What are the differences between stamping dies? Below is a comparison of stamping molds of progressive dies, compound dies, and soft dies.
| Tooling Type | Tooling Material | Stamp steps | Tooling cost | Stamping speed(/Minutes) | Life | Burrs | Tolerance | Concentricity | Lamination thickness |
| Progressive die | SKD11 | 4-20 | $2k-$6k | 200-600 strikes | 50-200 Million | <0.02 | ±0.01 | 0.02mm | 0.1-0.5mm |
| Compound die | SKD11 | 2-5 | $4k-$12k | 50-60 strikes | 300-500K | <0.05 | ±0.03 | 0.05mm | 0.2-0.5mm |
| Single soft die | Tungsten Steel | 1 | >$10k | 50-60 strikes | 300-500K | <0.06 | ±0.01 | 0.05mm | 0.2-0.5mm |
Stamping Motor Laminations
For stators and rotors with high-volume production, stamping technology is commonly used. This process significantly reduces costs. What stamping processes are used for motor cores, and what are the differences between them?
Progressive Stamping
In progressive stamping, silicon steel coils are cut to the required width and then fed directly into a high-speed press. Unlike other stamping methods, this tool has a complex internal structure with multiple tools, each completing a different step. so that it can meet the desired specifications of the stator lamination.
The progressive die has an interlocking area to connect each lamination together, forming a complete core.

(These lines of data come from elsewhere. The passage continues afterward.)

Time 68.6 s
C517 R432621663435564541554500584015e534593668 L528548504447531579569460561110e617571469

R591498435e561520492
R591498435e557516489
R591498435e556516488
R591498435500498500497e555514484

This process is ideal for small diameter but large volume stator and rotor laminations. Progressive dies can be single or multi-column, capable of producing large quantities in a short time, making it highly suitable for mass production.
Compound Stamping
Compound stamping produces complete stator or rotor laminations in one step. This process uses automated feeding and stamping equipment, greatly improving production efficiency. Laminations produced with compound stamping have good flatness and concentricity. It is a cost-effective choice for mass production of medium to large motor laminations.
Axial Stamping
Axial stamping motor core technology differs from traditional stamping. This process only requires stamping the shape and size of the axial magnetic flux stator slots with a stamping die. The rolling machine system operates synchronously with the stamping die through a PLC computer system. The stator core is then formed by winding.

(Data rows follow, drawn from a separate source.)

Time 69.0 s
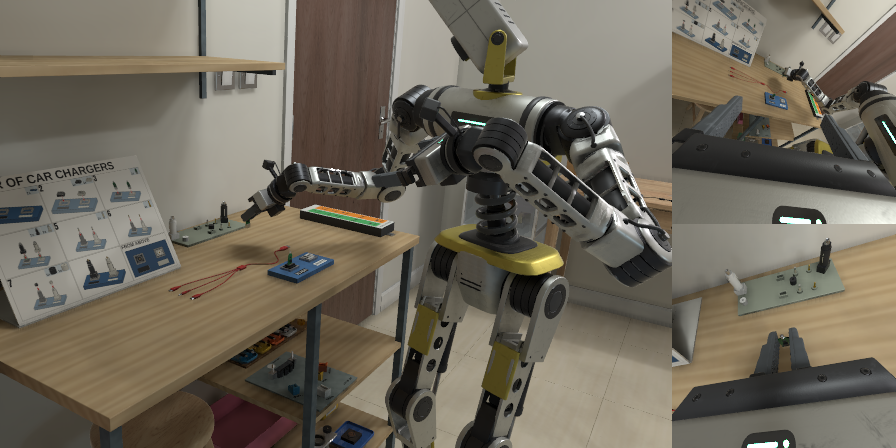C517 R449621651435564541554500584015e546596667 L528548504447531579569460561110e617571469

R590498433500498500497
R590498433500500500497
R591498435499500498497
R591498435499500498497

To learn more about “How to Produce Axial Flux Stator Lamination” click the link to read further.
Helical Stamping
This process is used for manufacturing stator cores and reduces material waste. It mainly involves stamping the slot shape and size of the stator with a stamping die, then spirally winding strip laminations and integrating them to form the complete stator core.

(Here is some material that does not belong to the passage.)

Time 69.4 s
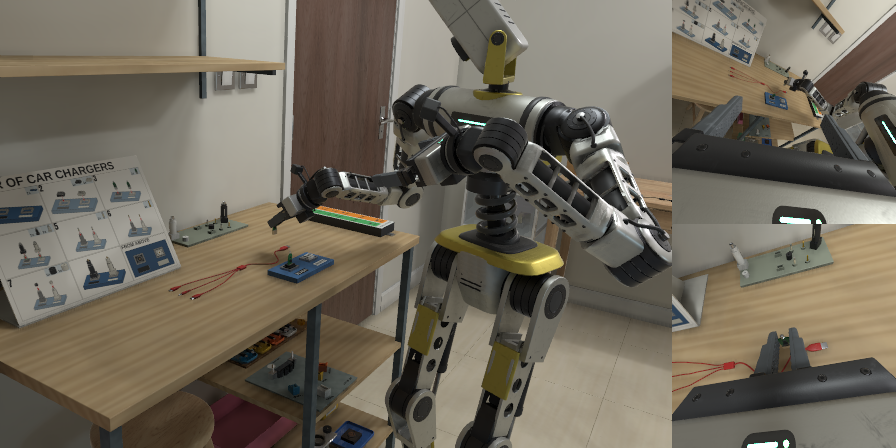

Single Slot Stamping (Rotary Stamping)
For large motor laminations, single-slot stamping is typically used. This method employs a CNC rotary slotting machine with a high-precision positioning system and indexer. The die precisely cuts each slot on circular silicon steel sheets. Compared to compound stamping, this is also a good choice for stamping.
Motor Lamination Stacking Technology
How is laminate formed into a complete motor core using compound stamping, laser cutting, and wire cutting?
Interlocking
This process is the most common method for mass-producing stator and rotor cores. It allows stacking inside progressive dies, greatly improving production efficiency. The interlocking points can be rectangular or circular.
Welding
This technique is typically used for custom prototype samples and large laminations with high torque. Welding methods include laser welding, TIG welding, MIG welding, and spot welding. Laser welding motor stator laminations is the most commonly used because it provides a narrow welding area.
Bonding
This process mainly includes two methods: adhesive bonding and self-bonding thin metal sheet. The key difference is whether the bonding agent is pre-applied. The adhesive bonding process involves cutting and shaping the laminations, then applying adhesive for curing. The self-bonding method uses silicon steel sheets with pre-applied bonding agents, curing the cut stator or rotor laminations. This method does not require interlocking or welding, minimizing core loss.
Riveting
This process uses rivets to secure motor laminations. Its cost is higher than that of laser welding.
Cleating
This technique uses long strips of silicon steel to stack and shape the stator core. It is mainly used for large motor laminations and ventilation plate laminations.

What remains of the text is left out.